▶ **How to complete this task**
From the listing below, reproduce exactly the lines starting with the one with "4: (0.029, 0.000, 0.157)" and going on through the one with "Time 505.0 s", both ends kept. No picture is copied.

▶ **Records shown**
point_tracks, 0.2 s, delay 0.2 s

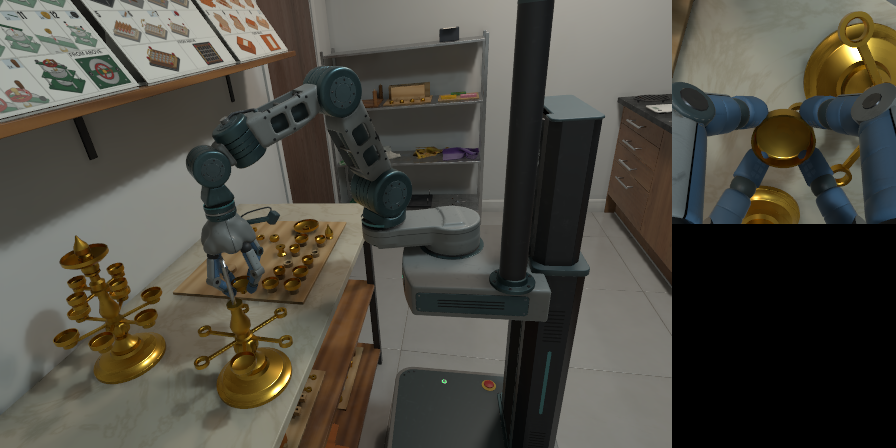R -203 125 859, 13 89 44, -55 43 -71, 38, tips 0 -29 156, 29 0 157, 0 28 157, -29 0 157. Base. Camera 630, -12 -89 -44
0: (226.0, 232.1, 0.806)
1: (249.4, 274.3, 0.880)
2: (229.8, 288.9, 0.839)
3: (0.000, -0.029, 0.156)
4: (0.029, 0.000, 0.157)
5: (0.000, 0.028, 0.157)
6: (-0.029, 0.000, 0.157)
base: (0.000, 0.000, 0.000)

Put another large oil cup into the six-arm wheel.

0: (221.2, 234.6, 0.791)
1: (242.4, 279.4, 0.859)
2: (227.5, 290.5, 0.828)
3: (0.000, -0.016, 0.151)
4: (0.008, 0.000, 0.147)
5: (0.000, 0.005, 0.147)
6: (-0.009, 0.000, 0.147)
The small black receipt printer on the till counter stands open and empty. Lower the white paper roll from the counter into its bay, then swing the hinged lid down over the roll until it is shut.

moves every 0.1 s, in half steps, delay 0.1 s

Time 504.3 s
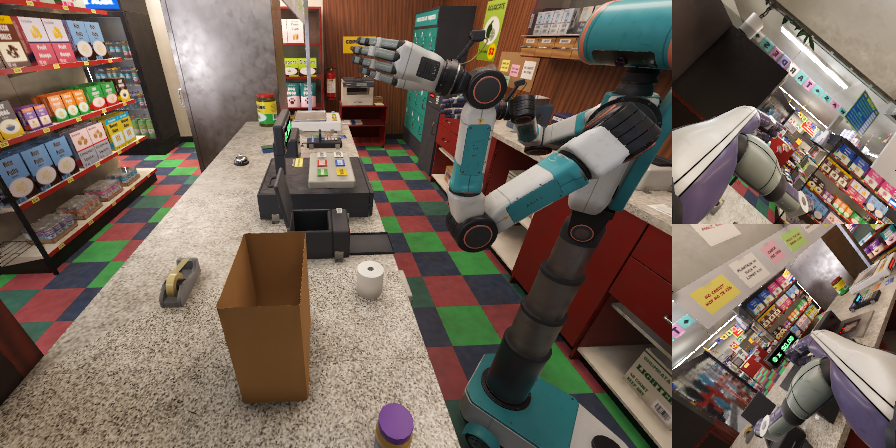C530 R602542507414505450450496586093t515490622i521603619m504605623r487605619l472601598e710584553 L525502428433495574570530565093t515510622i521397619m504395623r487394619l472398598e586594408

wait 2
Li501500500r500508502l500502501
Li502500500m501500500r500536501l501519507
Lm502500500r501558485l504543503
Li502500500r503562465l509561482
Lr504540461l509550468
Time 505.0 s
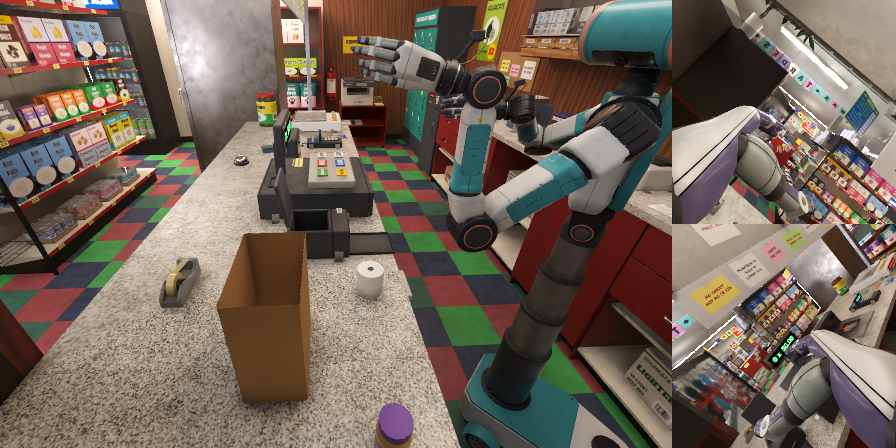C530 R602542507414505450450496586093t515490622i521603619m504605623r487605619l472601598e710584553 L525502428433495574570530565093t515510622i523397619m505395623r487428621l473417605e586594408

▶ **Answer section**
4: (0.029, 0.000, 0.157)
5: (0.000, 0.028, 0.157)
6: (-0.029, 0.000, 0.157)
base: (0.000, 0.000, 0.000)

Put another large oil cup into the six-arm wheel.

0: (221.2, 234.6, 0.791)
1: (242.4, 279.4, 0.859)
2: (227.5, 290.5, 0.828)
3: (0.000, -0.016, 0.151)
4: (0.008, 0.000, 0.147)
5: (0.000, 0.005, 0.147)
6: (-0.009, 0.000, 0.147)
The small black receipt printer on the till counter stands open and empty. Lower the white paper roll from the counter into its bay, then swing the hinged lid down over the roll until it is shut.

moves every 0.1 s, in half steps, delay 0.1 s

Time 504.3 s
C530 R602542507414505450450496586093t515490622i521603619m504605623r487605619l472601598e710584553 L525502428433495574570530565093t515510622i521397619m504395623r487394619l472398598e586594408

wait 2
Li501500500r500508502l500502501
Li502500500m501500500r500536501l501519507
Lm502500500r501558485l504543503
Li502500500r503562465l509561482
Lr504540461l509550468
Time 505.0 s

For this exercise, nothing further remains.